Between the inertial mass 2 and the wall part 1a and generally towards the middle thereof, a piezoelectric vibration transducer 10 of piezoelectric ceramic material is clamped in place firmly, i.e. with a certain preloading effect. It is accommodated in oppositely placed central recesses in these parts and so held laterally. This vibration transducer 10 is connected by electrical connections (not shown) with the electrical circuitry 11 on the circuit board 4. Such circuitry is for its part connected with the LCD display 6. The circuitry 11 distributes the AC supplied by the vibration transducer 10 among a number of segments 6a, placed side by side, with different threshold values so that the display segments 6a respond one after the other sequentially as the voltage increases. Each segment 6a appears, as soon as the respective threshold value is exceeded, as a dark patch so that even at some distance it is possible to see the length of a dark patch and thus to estimate the approximate degree of the cavitation occurring. When the display is looked at more closely it is then possible to see the number of segments that have responded and thus the degree of cavitation. On the other hand simply a glance from afar will indicate that no cavitation is present if none of the segments has turned dark.
In the case of the circuitry 11 of FIG. 4 the various subcircuits 11a are in the form of capacitors 11a, which are responsible for the distribution of the AC coming from the vibration transducer 10 with different threshold values among the display segments 6a.
The LCD display is particularly suitable as a display with the properties indicated.
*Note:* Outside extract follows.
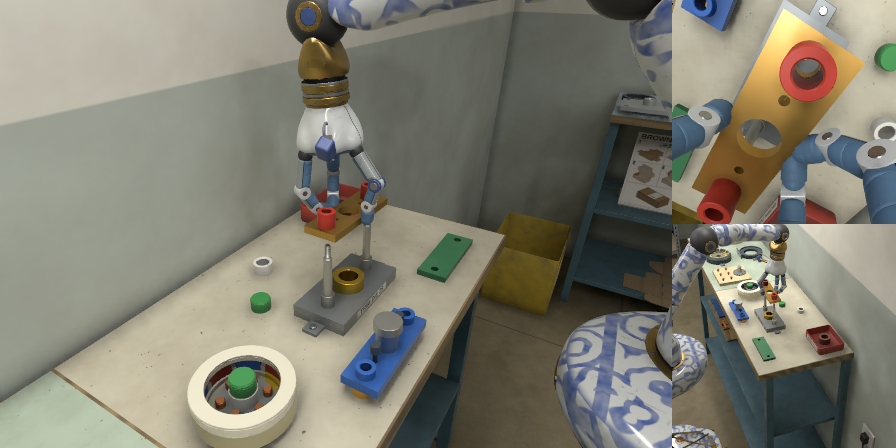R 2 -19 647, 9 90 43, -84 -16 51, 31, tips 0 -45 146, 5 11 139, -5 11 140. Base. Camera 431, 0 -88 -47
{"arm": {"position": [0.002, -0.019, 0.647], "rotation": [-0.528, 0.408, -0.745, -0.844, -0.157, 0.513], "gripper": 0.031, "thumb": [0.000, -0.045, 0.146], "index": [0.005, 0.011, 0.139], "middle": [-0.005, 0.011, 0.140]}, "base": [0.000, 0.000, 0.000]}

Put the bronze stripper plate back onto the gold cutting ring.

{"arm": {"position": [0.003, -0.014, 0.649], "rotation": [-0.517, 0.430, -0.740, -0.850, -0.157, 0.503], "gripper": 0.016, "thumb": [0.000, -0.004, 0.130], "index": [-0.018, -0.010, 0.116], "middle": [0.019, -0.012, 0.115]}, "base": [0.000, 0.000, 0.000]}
Such a display furthermore has the advantage that the AC supplied by a commercially available piezoelectric transducer is sufficient in itself for the excitation of the individual display segments. That is to say, no separate power supply is required. The device thus does not require any servicing.
Three small permanent magnets 12 are incorporated in the wall part 1a adjacent to the sensing surface 1b. These magnets make it possible to hold the device against a pump housing until the adhesive has hardened with which the device is principally held in place.
The vibratory system comprising the vibration transducer 10 and furthermore the wall part 1a resiliently connected with the housing 1 and the inertial mass, is so tuned that it resonates when cavitation takes place in the monitored pump. Therefore at such resonant frequency the piezoelectric transducer 10 supplies a particularly AC value.